Question is whether I am doing something wrong? How to get Kubernetes to do its stuff when my pod is unhealthy?

$ k version
Client Version: version.Info{Major:"1", Minor:"18", GitVersion:"v1.18.8", GitCommit:"9f2892aab98fe339f3bd70e3c470144299398ace", GitTreeState:"clean", BuildDate:"2020-08-13T16:12:48Z", GoVersion:"go1.13.15", Compiler:"gc", Platform:"darwin/amd64"}
Server Version: version.Info{Major:"1", Minor:"20", GitVersion:"v1.20.1", GitCommit:"c4d752765b3bbac2237bf87cf0b1c2e307844666", GitTreeState:"clean", BuildDate:"2020-12-18T12:00:47Z", GoVersion:"go1.15.5", Compiler:"gc", Platform:"linux/amd64"}

To investigate this problem, I have added test endpoints to my pod so that I can change the behaviour at runtime: pass (200), fail (500), delay fail (wait 15 seconds, then return 500).
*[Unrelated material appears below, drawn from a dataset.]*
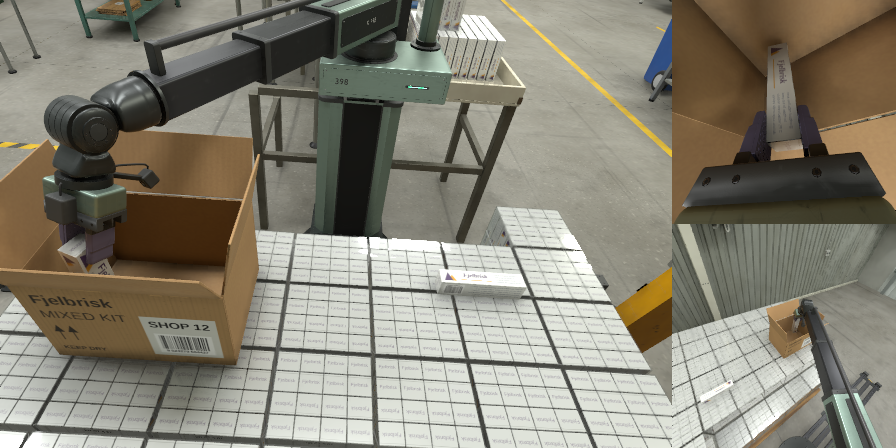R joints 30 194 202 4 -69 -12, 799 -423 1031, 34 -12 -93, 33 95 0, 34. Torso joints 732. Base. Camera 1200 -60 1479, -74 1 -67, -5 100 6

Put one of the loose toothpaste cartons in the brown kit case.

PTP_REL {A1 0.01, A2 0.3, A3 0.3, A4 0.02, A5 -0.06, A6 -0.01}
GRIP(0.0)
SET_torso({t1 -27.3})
And I separated the health and liveness endpoints.

From describe pod:

Liveness:   exec [curl http://localhost:30030/livez] delay=10s timeout=1s period=10s #success=1 #failure=5
Readiness:  exec [curl http://localhost:30030/healthz] delay=10s timeout=1s period=10s #success=1 #failure=3

I tested the endpoints by exec into the pod and curl the endpoints from there (details below).
Then I cycled both the liveness check and the health check through the 3 modes and monitored the Kubernetes response.
Health Check: expect pod to be restarted after failing health check 5 times in a row.
Liveness Check: describe the service and expect IP address of the pod to be removed from the list of endpoints.

Success case:

bash-4.4$ curl http://localhost:30030/unfailhealth
unfailhealth: REMOVE force all health checks to fail, was failHealth=false, delayFailHealth=false

bash-4.4$ curl http://localhost:30030/healthz -v
*   Trying ::1...
* TCP_NODELAY set
* Connected to localhost (::1) port 30030 (#0)
> GET /healthz HTTP/1.1
> Host: localhost:30030
> User-Agent: curl/7.61.1
> Accept: */*
>
< HTTP/1.1 200 OK
< X-Powered-By: Express
< Content-Type: text/html; charset=utf-8
< Content-Length: 3
< ETag: W/"3-CftlTBfMBbEe9TvTWqcB9tVQ6OE"
< Date: Fri, 05 Feb 2021 13:30:59 GMT
< Connection: keep-alive
< Keep-Alive: timeout=5
<
OK
* Connection #0 to host localhost left intact

Failure case:

bash-4.4$ curl http://localhost:30030/failhealth
failhealth: force all health checks to fail, was failHealth=true, delayFailHealth=false

bash-4.4$ curl http://localhost:30030/healthz -v
*   Trying ::1...
* TCP_NODELAY set
* Connected to localhost (::1) port 30030 (#0)
> GET /healthz HTTP/1.1
> Host: localhost:30030
> User-Agent: curl/7.61.1
> Accept: */*
>
< HTTP/1.1 500 Internal Server Error
< X-Powered-By: Express
< Content-Type: text/html; charset=utf-8
< Content-Length: 26
< ETag: W/"1a-yI5D4Rtao1KH34GZVYKKvxZoEVo"
< Date: Fri, 05 Feb 2021 13:29:14 GMT
< Connection: keep-alive
< Keep-Alive: timeout=5
<
FAKE HEALTH CHECK FAILURE
* Connection #0 to host localhost left intact

Delayed failure case:

bash-4.4$ curl http://localhost:30030/delayfailhealth
delayfailhealth: force all health checks to sleep 15sec, then fail, was failHealth=false, delayFailHealth=true

bash-4.4$ date; curl http://localhost:30030/healthz -v
Fri Feb  5 13:33:08 UTC 2021
*   Trying ::1...
* TCP_NODELAY set
* Connected to localhost (::1) port 30030 (#0)
> GET /healthz HTTP/1.1
> Host: localhost:30030
> User-Agent: curl/7.61.1
> Accept: */*
>
< HTTP/1.1 500 Internal Server Error
< X-Powered-By: Express
< Content-Type: text/html; charset=utf-8
< Content-Length: 47
< ETag: W/"2f-n+Ix8oU/09OT9+cpPVm1/EejE9Y"
< Date: Fri, 05 Feb 2021 13:33:23 GMT
< Connection: keep-alive
< Keep-Alive: timeout=5
<
FAKE HEALTH CHECK FAILURE - AFTER 15 SEC DELAY
* Connection #0 to host localhost left intact

Test Results

Default to SUCCESS for both health and liveness endpoints,return status 200 -> pod starts and works OK.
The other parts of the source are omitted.